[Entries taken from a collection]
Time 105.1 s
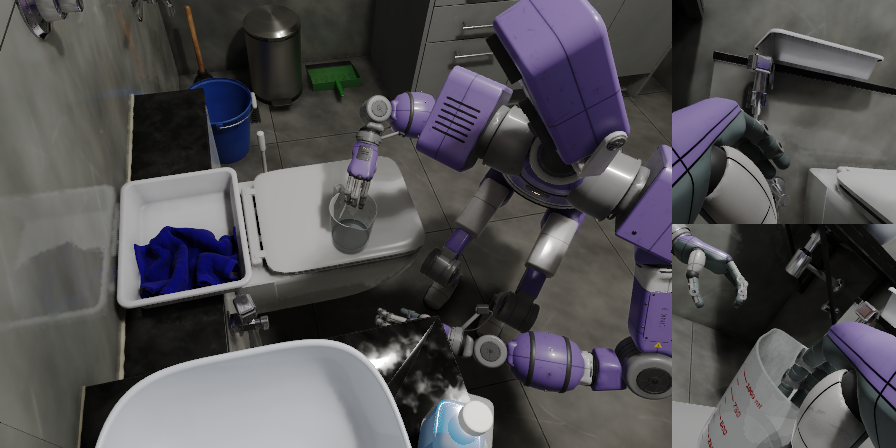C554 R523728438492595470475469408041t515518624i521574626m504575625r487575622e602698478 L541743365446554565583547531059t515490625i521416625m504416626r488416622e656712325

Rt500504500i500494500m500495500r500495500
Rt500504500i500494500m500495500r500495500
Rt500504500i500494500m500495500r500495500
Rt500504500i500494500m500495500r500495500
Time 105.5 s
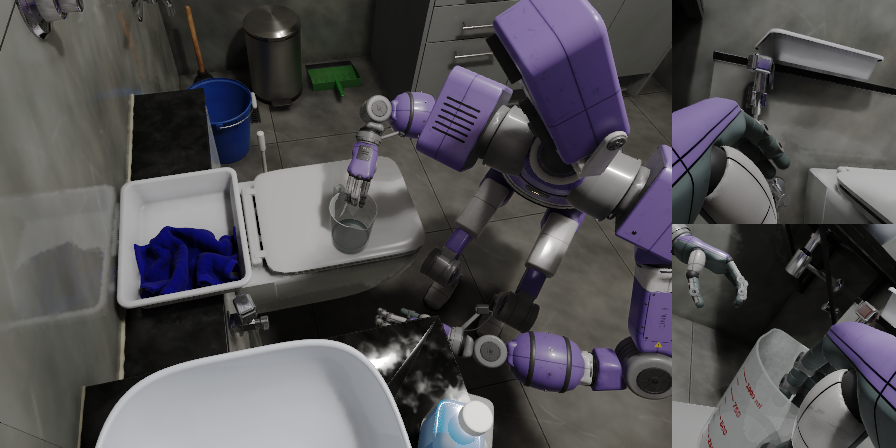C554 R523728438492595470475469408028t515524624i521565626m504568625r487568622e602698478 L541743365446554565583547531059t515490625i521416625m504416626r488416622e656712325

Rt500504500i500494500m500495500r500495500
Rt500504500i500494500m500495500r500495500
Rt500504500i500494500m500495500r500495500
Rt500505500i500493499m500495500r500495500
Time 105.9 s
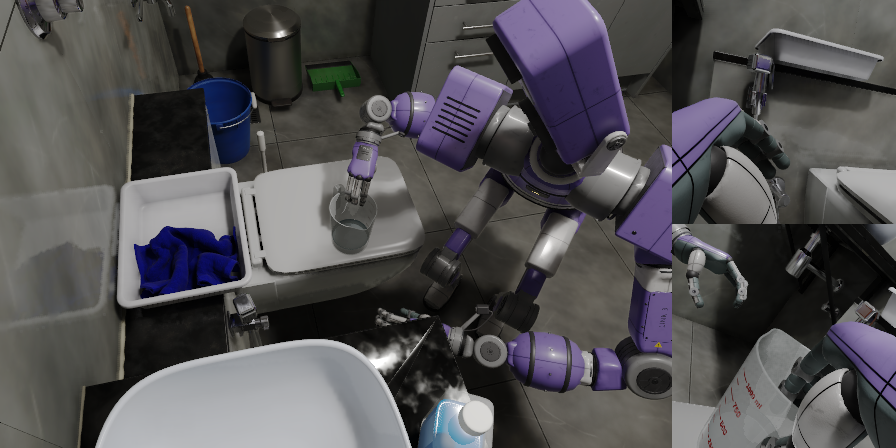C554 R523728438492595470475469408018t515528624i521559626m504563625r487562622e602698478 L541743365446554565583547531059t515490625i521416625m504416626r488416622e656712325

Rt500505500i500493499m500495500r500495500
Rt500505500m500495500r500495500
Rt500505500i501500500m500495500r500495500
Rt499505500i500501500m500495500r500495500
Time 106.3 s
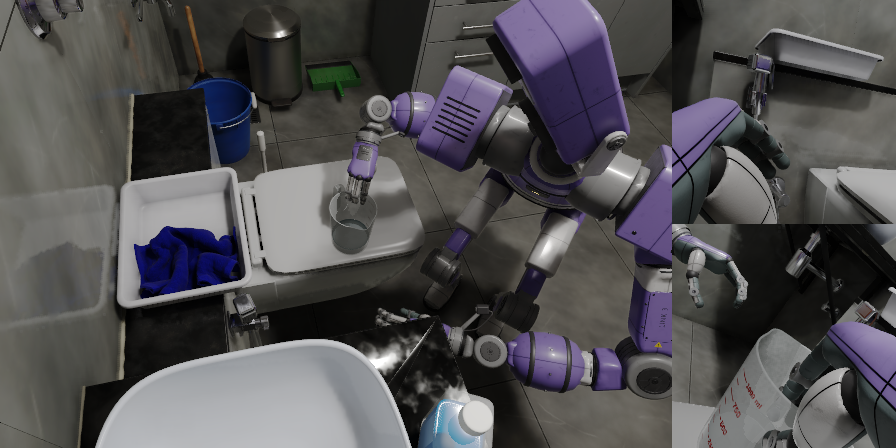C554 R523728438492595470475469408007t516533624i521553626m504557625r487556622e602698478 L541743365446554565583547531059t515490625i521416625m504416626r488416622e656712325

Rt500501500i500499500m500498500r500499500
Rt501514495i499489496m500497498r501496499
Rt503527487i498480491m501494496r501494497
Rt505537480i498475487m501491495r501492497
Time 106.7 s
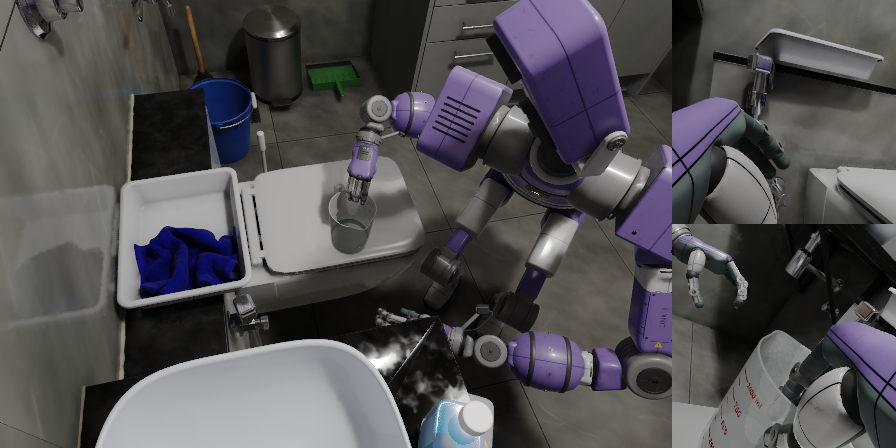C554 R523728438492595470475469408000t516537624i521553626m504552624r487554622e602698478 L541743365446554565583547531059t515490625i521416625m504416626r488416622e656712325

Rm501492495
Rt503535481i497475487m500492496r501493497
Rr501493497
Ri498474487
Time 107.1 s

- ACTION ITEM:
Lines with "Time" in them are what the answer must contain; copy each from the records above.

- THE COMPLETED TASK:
Time 105.1 s
Time 105.5 s
Time 105.9 s
Time 106.3 s
Time 106.7 s
Time 107.1 s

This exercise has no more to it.